Well, since this is "the water cooler", I'll expand on observed conditions a bit.

I've NEVER been a big fan of Microsoft, for a multitude of reasons.  But when IBM pulled the plug on OS/2, it left me feeling kind of exposed.  I propped up OS/2 for several years after it was dead, and played around with SUSE as a hoped for destination.

Microsoft finally had their "even a broken clock is correct twice per day" moment with Windows 7, and since it was already on a laptop I bought, I used it long enough to get used to it... It met my needs.

Don't like Windows 10, so that pushed me back to Linux about a year ago.

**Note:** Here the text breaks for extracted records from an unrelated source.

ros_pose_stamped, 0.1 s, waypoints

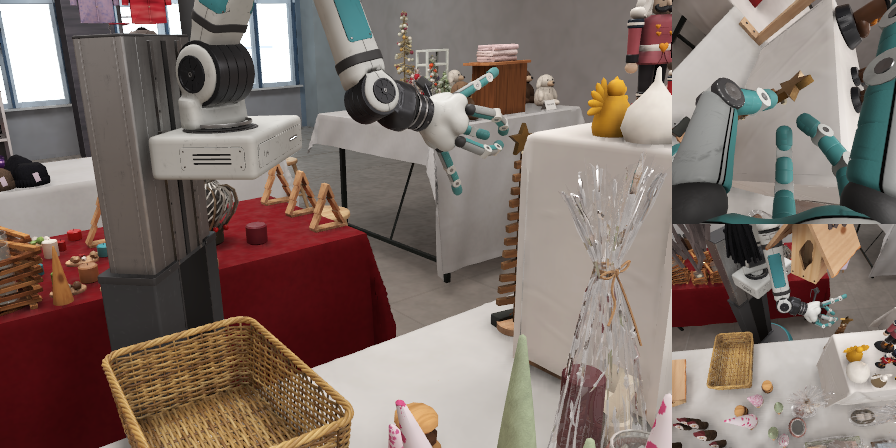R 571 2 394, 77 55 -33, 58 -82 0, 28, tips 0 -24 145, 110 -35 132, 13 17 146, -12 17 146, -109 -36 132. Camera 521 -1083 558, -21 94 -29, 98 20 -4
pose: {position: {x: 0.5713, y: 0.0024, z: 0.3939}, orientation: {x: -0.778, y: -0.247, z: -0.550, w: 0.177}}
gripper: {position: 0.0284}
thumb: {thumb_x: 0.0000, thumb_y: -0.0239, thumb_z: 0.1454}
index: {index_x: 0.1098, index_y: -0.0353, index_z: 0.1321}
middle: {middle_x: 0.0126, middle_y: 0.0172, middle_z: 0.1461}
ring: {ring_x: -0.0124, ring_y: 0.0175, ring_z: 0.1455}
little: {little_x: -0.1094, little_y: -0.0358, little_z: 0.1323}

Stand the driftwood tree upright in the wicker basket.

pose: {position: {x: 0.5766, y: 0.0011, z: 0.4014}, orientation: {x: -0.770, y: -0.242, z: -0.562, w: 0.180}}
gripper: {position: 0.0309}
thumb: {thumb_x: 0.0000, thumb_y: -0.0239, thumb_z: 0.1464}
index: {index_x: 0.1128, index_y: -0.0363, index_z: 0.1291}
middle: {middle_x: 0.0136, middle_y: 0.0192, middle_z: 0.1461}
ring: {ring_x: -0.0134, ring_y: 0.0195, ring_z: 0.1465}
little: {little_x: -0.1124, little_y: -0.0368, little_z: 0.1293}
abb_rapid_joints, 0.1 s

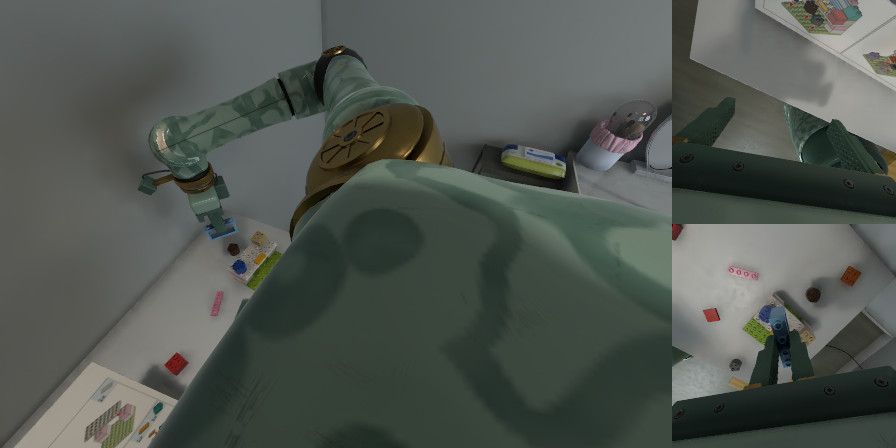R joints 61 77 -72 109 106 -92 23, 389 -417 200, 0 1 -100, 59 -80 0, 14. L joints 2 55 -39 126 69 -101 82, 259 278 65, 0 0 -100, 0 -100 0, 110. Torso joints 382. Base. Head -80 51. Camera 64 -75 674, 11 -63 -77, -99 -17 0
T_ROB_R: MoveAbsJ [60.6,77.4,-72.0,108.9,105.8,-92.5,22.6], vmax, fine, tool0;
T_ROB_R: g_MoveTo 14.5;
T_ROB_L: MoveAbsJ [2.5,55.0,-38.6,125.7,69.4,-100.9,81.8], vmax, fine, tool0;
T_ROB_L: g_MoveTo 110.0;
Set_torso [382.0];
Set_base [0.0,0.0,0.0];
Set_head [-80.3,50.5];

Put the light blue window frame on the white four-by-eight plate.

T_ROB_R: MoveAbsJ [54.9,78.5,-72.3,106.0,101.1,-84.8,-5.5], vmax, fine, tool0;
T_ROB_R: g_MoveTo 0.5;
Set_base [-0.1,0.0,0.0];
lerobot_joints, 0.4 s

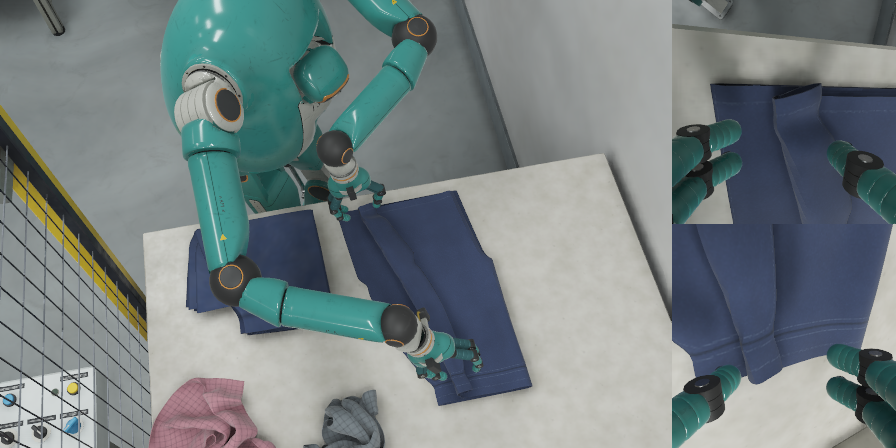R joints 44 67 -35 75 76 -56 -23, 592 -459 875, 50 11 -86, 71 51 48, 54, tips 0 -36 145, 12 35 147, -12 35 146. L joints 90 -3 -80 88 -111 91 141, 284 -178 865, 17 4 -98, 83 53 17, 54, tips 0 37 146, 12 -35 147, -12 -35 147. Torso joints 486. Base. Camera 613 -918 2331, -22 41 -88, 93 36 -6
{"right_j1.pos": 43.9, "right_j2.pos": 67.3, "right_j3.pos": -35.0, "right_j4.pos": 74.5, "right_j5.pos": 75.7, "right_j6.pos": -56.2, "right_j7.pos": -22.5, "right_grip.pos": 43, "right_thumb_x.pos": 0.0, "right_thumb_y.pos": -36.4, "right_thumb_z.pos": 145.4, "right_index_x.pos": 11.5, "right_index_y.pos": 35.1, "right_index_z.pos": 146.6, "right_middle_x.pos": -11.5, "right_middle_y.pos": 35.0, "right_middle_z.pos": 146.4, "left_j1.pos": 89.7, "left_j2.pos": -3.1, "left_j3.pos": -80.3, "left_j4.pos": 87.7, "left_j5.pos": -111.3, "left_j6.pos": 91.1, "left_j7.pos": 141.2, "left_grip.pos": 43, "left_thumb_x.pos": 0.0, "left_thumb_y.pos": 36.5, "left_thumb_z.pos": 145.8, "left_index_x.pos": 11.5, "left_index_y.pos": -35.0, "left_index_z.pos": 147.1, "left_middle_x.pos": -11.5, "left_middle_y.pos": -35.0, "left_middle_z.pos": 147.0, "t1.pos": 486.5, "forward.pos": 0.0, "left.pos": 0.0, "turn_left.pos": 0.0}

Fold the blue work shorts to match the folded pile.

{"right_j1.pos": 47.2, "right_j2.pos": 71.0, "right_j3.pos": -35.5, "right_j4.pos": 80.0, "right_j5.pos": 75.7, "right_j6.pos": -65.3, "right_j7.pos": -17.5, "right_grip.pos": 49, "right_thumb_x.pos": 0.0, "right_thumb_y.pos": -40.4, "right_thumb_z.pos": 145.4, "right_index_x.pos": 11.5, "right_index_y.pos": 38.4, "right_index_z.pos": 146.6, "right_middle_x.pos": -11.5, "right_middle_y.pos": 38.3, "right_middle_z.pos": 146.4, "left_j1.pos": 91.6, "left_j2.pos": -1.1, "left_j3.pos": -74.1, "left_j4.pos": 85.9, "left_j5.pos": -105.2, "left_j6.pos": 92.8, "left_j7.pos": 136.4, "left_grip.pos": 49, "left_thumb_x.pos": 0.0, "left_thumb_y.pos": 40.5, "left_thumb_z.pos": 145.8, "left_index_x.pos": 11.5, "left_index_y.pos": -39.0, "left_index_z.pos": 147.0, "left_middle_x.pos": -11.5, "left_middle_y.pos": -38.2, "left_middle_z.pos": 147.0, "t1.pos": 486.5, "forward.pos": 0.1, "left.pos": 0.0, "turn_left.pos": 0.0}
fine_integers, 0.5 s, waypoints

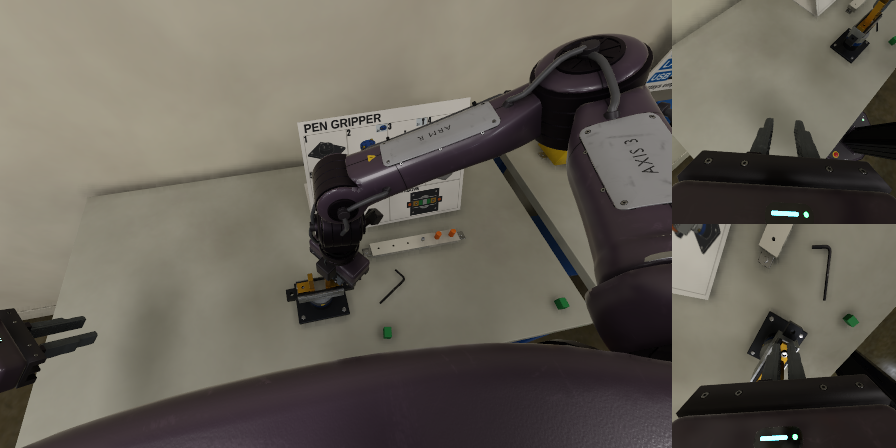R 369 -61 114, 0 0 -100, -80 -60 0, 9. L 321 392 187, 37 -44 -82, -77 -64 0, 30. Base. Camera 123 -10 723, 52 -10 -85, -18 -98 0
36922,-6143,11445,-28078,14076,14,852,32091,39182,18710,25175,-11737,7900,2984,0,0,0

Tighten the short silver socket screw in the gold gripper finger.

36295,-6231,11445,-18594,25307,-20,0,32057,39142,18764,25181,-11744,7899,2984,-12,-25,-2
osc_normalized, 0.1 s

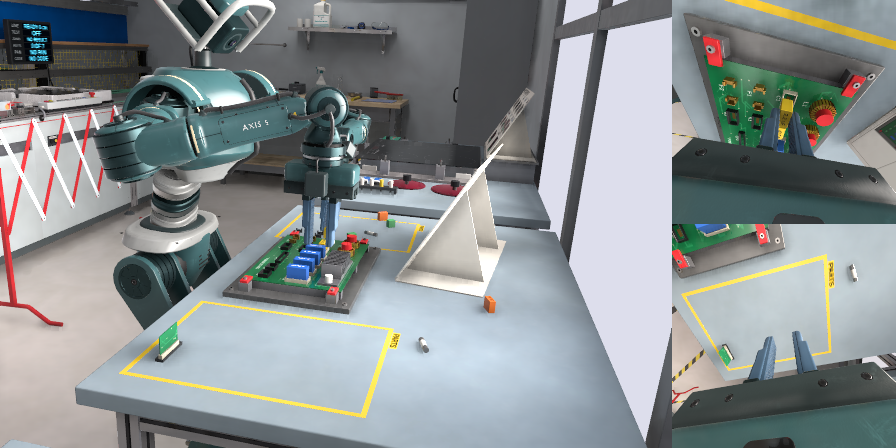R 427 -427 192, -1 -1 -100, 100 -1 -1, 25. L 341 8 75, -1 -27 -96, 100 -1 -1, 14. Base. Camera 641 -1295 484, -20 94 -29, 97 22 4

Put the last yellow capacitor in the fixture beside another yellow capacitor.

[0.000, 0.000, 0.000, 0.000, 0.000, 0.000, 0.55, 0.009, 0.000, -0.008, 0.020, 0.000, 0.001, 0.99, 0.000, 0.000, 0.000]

And in the past year visiting Linux forums have sincerely wondered what it is about Linux that attracts all the misanthropes.  It often seems as though  the strong thrive on preying upon the weak at the "help" forums. Between the people who just seem to think up the rudest, most self aggrandizing way they can possibly respond to people,  or the  dozens of self-amused buffoons who troll new help requests insisting the solution  to every problem  is "Type man into any terminal"....I'm frankly surprised that there is any retained growth in the user base.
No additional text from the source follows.